Os jovens entram para conviverem. Bebem sumos. Os mais velhos optam pela cerveja, mas Joaquim não lhes permite excessos: “costumam estar na paródia e não se demoram mais do que uma hora.”

Cada tasca tem uma história que a História não conta em livro ou em dissertação. A taberna do Galego também tem uma história associada. Atravessou gerações de famílias e acabou por ser arrendada a quem da história só lhe conhece um alvará passado no início do século, em 1930. Joaquim Teodoro mostra o documento amarelado, já rasgado, mas intacto: “o primeiro proprietário pagou 40 escudos pelo alvará.”

 

Ainda há lugar para as Tabernas?

 

Há tascas que resistem. Muitas transformaram-se em cafés ou casas de pasto. A sociedade contemporânea roubou-lhes a alma. As modernas televisões substituíram os velhos rádios que difundiam o relato de futebol. Mesmo as que resistem têm marcas do contemporâneo, quanto mais não seja pela presença da máquina do café e da televisão.

Se as tascas hão-de resistir, não se sabe, não se adivinha. Pela vontade de Joaquim Teodoro, as tabernas deviam ser o que eram. No entanto, reconhece que as exigências sanitárias são muitas e que os proprietários não têm condições financeiras para responder às exigências.
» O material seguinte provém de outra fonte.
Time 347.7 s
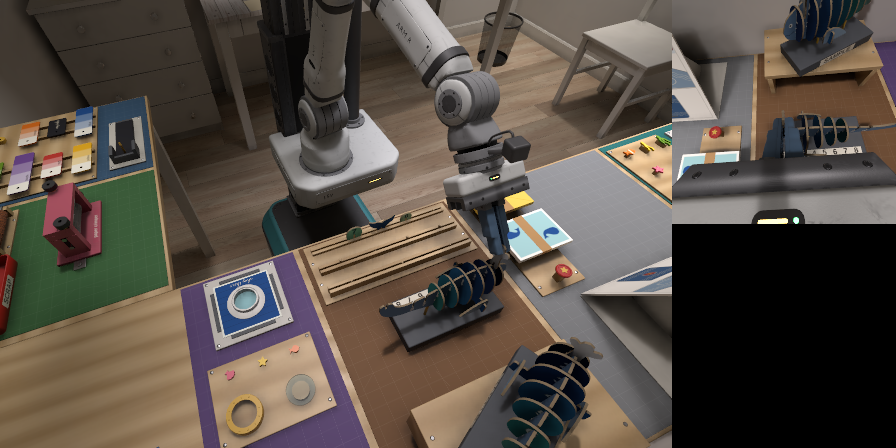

Adérito Chelas recorre à memória ainda fresca de quem ainda se recorda das muitas tabernas existentes na cidade de Abrantes: “Acho que as tabernas deviam ser preservadas. Uma taberna é sempre um local típico.”
As tabernas podem fechar as portas em definitivo ou mudar de aspecto, mas o espírito destes locais colectivos continuará a ser um símbolo social do país.

 

As tabernas de Abrantes foram revisitadas na edição de Novembro de 2007 pela revista “Zahara”. Num artigo de pesquisa assinado por Eduardo Campos e Carlos Vieira Dias, conta-se que em Abrantes “há referências antigas a este tipo de casas, registadas pela toponímia, tais como a Rua das Estalagens ou Rua das Estalagens Velhas, topónimos que datam, pelo menos do século XVI”, mas explica-se que pouco ou nada se sabe sobre o seu funcionamento.

O artigo refere que em meados do século XIX existiam bastantes tabernas e botequins.
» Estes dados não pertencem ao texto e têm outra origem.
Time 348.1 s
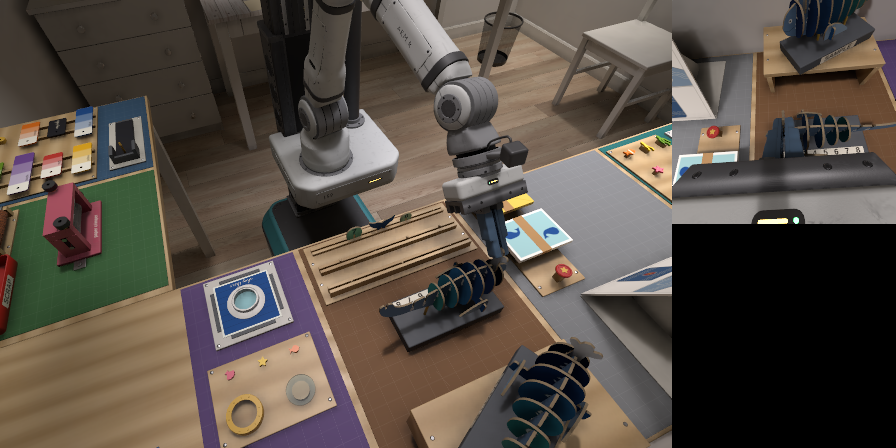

Algumas delas funcionaram, em determinadas alturas, como autênticos focos de resistência contra certas medidas político-sanitárias tomadas pela Câmara Municipal de então. A revista recupera como exemplo o sucedido em Janeiro de 1860: a propósito de uma certa postura municipal, tendo então eclodido um motim popular. “Uma das medidas imediatamente tomadas pela Câmara Municipal foi mandar encerrar todas as tabernas. A esta medida, opuseram-se firmemente os taberneiros e os clientes.

Durante todo o dia (1 de Janeiro de 1860) estes locais foram focos de resistência tumultuária e só à noite, a grande custo, a Câmara Municipal consegue restabelecer a ordem pública e fazer executar as suas ordens.”

Com base nesse artigo de investigação fica-se a saber que no século XX, os cafés em Abrantes passaram a ter uma designação original: chamavam-se bilhares. Não deixa de ser curioso, que ainda hoje um dos cafés com mais anos, localizado no centro histórico, ainda seja conhecido pelo café do bilhar.

Um artigo publicado no Jornal de Abrantes de 14 de Novembro de 1900, conta que em algumas povoações rurais do concelho, as tabernas fechavam altas horas da noite, “entretendo-se nelas a jogar os trabalhadores locais, com grande prejuízo da bolsa e sossego do lar.”